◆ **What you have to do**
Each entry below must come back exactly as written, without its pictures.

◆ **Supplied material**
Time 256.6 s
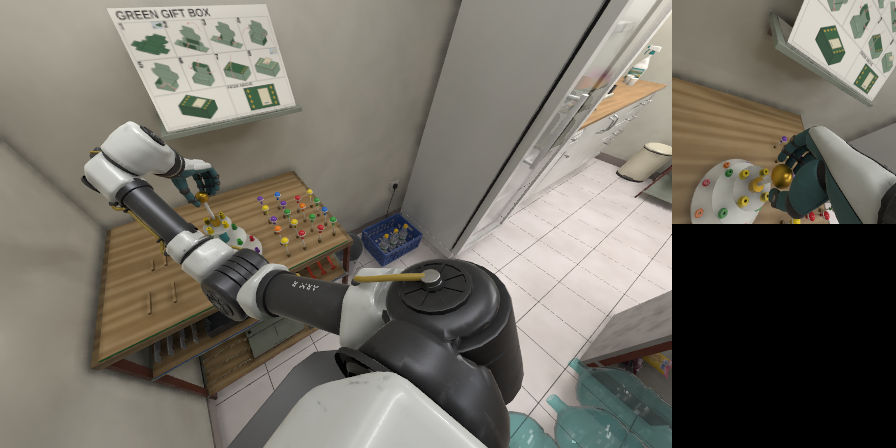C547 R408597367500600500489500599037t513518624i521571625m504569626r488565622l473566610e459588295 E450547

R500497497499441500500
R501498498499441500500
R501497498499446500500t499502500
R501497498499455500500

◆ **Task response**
Time 256.6 s
C547 R408597367500600500489500599037t513518624i521571625m504569626r488565622l473566610e459588295 E450547

R500497497499441500500
R501498498499441500500
R501497498499446500500t499502500
R501497498499455500500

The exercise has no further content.